職員の皆さんの様子を見ていると、まず何から始めたらいいのかわからず戸惑っていて、スムーズな流れに導くためのサポートに少し苦労しました。それでも、職員の皆さんは真剣に私たちの話を聞き、また興味を持って様々な質問を投げかけてくれました。それは「家族の中で一人だけ聞こえない状況で辛かったこと」や「ろう学校で育ってよかったこと」など、市役所の業務にこだわらない、幅広い内容でした。
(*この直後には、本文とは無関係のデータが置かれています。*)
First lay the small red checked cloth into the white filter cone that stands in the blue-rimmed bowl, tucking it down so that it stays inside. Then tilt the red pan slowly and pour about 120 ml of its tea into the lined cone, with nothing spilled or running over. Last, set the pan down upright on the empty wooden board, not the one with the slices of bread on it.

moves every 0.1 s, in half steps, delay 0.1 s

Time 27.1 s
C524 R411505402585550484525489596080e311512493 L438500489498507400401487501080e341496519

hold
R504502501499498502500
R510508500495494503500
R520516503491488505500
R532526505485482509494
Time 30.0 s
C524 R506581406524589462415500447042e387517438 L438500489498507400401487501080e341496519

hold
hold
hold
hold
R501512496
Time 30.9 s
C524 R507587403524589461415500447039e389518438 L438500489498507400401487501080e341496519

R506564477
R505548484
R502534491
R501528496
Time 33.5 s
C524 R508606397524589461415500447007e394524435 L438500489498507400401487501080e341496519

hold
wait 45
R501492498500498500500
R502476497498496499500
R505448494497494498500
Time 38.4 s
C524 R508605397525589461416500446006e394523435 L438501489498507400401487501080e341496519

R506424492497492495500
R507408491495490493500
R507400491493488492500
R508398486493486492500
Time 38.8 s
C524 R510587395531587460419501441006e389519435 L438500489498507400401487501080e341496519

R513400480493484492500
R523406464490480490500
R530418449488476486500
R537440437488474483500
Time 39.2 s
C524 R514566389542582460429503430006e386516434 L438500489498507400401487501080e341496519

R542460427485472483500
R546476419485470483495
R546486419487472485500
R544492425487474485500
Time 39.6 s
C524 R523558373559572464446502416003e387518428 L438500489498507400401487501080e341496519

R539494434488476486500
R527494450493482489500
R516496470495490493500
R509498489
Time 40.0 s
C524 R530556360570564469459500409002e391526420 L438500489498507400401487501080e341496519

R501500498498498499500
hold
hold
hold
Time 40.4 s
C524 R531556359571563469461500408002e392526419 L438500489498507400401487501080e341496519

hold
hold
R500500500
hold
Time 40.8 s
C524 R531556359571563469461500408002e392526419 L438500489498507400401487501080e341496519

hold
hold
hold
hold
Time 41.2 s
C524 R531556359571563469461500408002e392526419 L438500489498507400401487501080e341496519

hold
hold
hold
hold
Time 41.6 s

講座の最後には、講義を通して少しでも興味を持ってくれた人がいたら、といくつかイベントを紹介し、さらに、ろう・難聴者の来客があった際には積極的に応対してくれると嬉しく感じるということをお伝えしました。
【学生スタッフの感想】
[聴覚障害に関する説明]
〔水内 樹〕
今日は実際に市役所の職員の方々と会話をしてみて、自分の聴こえなさを伝えることはなかなか大変なことなのだなと感じました。自分は難聴なので、聞こえる時と聞こえない時があって、そのタイミングがあってそれをどう伝えていけばいいのかというところが難しかったです。しかし、例えば、固有名詞や知らない言葉に関しては、聞き取りにくいのだなという風に伝えることが出来ました。口の形をハッキリと喋ってもらったり、筆談をしてもらったりしてほしいというところを伝えることが出来ました。そこは自分としてはすごく良い経験になりました。ありがとうございました。
〔吉岡 蛍佑〕
本日、市役所で発表、ということで少し緊張しました。しかし、実際に話してみて相手の方もきちんと筆談や自分に合ったやり方について提供してくれたため、自分もすごく話やすかったです。相手の方から積極的に話題を出してくれたのもあり、市役所の職員さんとコミュニケーションを取るのはとても楽しかったです。また、自分としても聴覚障害とは何かということを考え直すきっかけになりました。例えば、自分は幼少の頃からどういう風に聴覚障害について考えてきたのかということをスライドで作られている通りに言語化することが出来て、自分はそういう障害があって、こういう対応方法があるのだなと知ることが出来ました。
〔髙橋 理子〕
私はつくばUDを担当して3回目、そのうち市役所での講演は2回目になります。去年、担当したときは先輩がほとんどで緊張して意見をあまり言えていませんでした。今年は同期と後輩が集まり、PPTの内容も遠慮なく変えて、準備からしっかり後輩とコミュニケーションを取ることが出来ていたと思っています。コミュニケーション体験では、スタッフ同士でどういう話をしたか、どういう質問をされたか、などについて楽しく盛り上がることが出来ました。職員さんもコミュニケーション体験の際に積極的に質問してくださったりしたため、会話がすごく弾んで楽しめました。また、課題点もいくつか発見し、それらは来年度以降にしっかりと引き継いでいこうと考えています。
〔徳永 理波〕
初め、参加者の皆さんが音声で話していたので私はその内容がわからず、やっぱり初対面の聴者とコミュニケーションをとることは難しいなと思いました。しかも、最後のコミュニケーション体験の時に、ブギーボード(※)を持っていくのを忘れてしまったのです。本当はブギーボードを使っていろいろと説明したかったのですが…仕方ないのでブギーボード以外のコミュニケーション手段で対応をしました。それがちょっと自分の中では残念でした(涙)最後までしっかりやり切りたかった…でも最後まで大きい失敗は特になかったので良かったです!ありがとうございました。※ブギーボード:繰り返し書いたり消したりできる電子メモパッド
〔藤原 心華〕
実際に参加してみて、分からないことだらけでした。でも、去年の資料を参考にしながら先生方や、つくば市ろう協会の方々にもアドバイスを頂きながら、ギリギリになってしまいましたが、何とか完成させることが出来ました。そして、当日、コミュニケーション体験が結構思ったよりも話が盛り上がって、楽しかったです。また、来年度もあったら同期を誘ってやりたいです!今年は私、2年生1人だけだったし、デザイン学科の人も私だけだったんです!(笑)寂しいので、もっとデザインの同期を誘って一緒に活動したいと思っています。
〔松永 和真〕
つくばUDのスタッフを担当して早2年…。去年は忙しすぎました!今年は割とスムーズに進められたかなと思います。しかし、自分は準備期間中にインターンシップに行っていてあまり準備を手伝えていませんでした。その分の責任と負担が当日を迎えて、重く感じました。特にPPTを修正するところで、他の人に業務を任せてしまったところもあります。それをしっかり反省して、来年度ももしスタッフをやるとしたら役割分担はしっかり平等にするべきだと思いました。当日を迎えて、去年もやっていたからか慣れていて、スムーズに対応が出来たところが良かったと思っています。聴者相手に上手に自分の言いたいことを伝えられたので楽しかったです。ありがとうございました。